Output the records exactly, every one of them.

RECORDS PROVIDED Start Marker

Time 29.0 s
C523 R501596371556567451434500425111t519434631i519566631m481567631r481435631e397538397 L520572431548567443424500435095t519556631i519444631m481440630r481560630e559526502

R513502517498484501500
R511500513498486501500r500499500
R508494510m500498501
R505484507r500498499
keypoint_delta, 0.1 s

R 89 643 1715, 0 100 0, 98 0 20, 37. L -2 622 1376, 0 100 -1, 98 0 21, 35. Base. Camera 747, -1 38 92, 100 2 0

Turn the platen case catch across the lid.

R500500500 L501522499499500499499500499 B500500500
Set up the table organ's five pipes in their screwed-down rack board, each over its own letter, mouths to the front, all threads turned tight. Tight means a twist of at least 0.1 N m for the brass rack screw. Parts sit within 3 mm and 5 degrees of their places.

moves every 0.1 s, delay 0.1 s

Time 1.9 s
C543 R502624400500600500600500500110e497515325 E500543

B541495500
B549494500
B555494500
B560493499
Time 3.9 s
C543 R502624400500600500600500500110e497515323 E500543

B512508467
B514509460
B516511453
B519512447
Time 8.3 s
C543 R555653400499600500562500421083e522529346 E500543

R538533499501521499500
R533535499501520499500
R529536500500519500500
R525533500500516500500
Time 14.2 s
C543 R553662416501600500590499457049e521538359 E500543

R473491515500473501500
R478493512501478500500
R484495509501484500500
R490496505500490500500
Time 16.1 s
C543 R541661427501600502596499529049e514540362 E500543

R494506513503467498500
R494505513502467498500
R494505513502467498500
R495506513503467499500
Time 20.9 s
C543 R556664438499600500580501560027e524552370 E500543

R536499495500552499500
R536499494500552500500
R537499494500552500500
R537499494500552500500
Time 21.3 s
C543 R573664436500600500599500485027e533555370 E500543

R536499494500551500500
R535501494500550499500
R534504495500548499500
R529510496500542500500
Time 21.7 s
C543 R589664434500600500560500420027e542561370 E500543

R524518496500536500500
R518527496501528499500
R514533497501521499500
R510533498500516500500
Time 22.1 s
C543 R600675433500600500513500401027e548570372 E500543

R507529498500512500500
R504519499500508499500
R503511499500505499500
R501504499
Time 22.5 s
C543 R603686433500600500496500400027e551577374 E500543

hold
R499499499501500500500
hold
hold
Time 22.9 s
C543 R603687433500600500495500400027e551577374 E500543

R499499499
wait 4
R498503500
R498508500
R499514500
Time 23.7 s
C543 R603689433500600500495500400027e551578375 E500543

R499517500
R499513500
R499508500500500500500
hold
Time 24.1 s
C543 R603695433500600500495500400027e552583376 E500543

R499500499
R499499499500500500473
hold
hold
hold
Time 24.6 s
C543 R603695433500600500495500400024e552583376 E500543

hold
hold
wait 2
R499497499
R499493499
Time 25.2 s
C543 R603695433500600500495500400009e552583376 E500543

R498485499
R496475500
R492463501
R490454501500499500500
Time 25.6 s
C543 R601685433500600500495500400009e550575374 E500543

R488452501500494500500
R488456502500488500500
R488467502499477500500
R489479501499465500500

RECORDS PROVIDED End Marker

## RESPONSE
Time 29.0 s
C523 R501596371556567451434500425111t519434631i519566631m481567631r481435631e397538397 L520572431548567443424500435095t519556631i519444631m481440630r481560630e559526502

R513502517498484501500
R511500513498486501500r500499500
R508494510m500498501
R505484507r500498499
keypoint_delta, 0.1 s

R 89 643 1715, 0 100 0, 98 0 20, 37. L -2 622 1376, 0 100 -1, 98 0 21, 35. Base. Camera 747, -1 38 92, 100 2 0

Turn the platen case catch across the lid.

R500500500 L501522499499500499499500499 B500500500
Set up the table organ's five pipes in their screwed-down rack board, each over its own letter, mouths to the front, all threads turned tight. Tight means a twist of at least 0.1 N m for the brass rack screw. Parts sit within 3 mm and 5 degrees of their places.

moves every 0.1 s, delay 0.1 s

Time 1.9 s
C543 R502624400500600500600500500110e497515325 E500543

B541495500
B549494500
B555494500
B560493499
Time 3.9 s
C543 R502624400500600500600500500110e497515323 E500543

B512508467
B514509460
B516511453
B519512447
Time 8.3 s
C543 R555653400499600500562500421083e522529346 E500543

R538533499501521499500
R533535499501520499500
R529536500500519500500
R525533500500516500500
Time 14.2 s
C543 R553662416501600500590499457049e521538359 E500543

R473491515500473501500
R478493512501478500500
R484495509501484500500
R490496505500490500500
Time 16.1 s
C543 R541661427501600502596499529049e514540362 E500543

R494506513503467498500
R494505513502467498500
R494505513502467498500
R495506513503467499500
Time 20.9 s
C543 R556664438499600500580501560027e524552370 E500543

R536499495500552499500
R536499494500552500500
R537499494500552500500
R537499494500552500500
Time 21.3 s
C543 R573664436500600500599500485027e533555370 E500543

R536499494500551500500
R535501494500550499500
R534504495500548499500
R529510496500542500500
Time 21.7 s
C543 R589664434500600500560500420027e542561370 E500543

R524518496500536500500
R518527496501528499500
R514533497501521499500
R510533498500516500500
Time 22.1 s
C543 R600675433500600500513500401027e548570372 E500543

R507529498500512500500
R504519499500508499500
R503511499500505499500
R501504499
Time 22.5 s
C543 R603686433500600500496500400027e551577374 E500543

hold
R499499499501500500500
hold
hold
Time 22.9 s
C543 R603687433500600500495500400027e551577374 E500543

R499499499
wait 4
R498503500
R498508500
R499514500
Time 23.7 s
C543 R603689433500600500495500400027e551578375 E500543

R499517500
R499513500
R499508500500500500500
hold
Time 24.1 s
C543 R603695433500600500495500400027e552583376 E500543

R499500499
R499499499500500500473
hold
hold
hold
Time 24.6 s
C543 R603695433500600500495500400024e552583376 E500543

hold
hold
wait 2
R499497499
R499493499
Time 25.2 s
C543 R603695433500600500495500400009e552583376 E500543

R498485499
R496475500
R492463501
R490454501500499500500
Time 25.6 s
C543 R601685433500600500495500400009e550575374 E500543

R488452501500494500500
R488456502500488500500
R488467502499477500500
R489479501499465500500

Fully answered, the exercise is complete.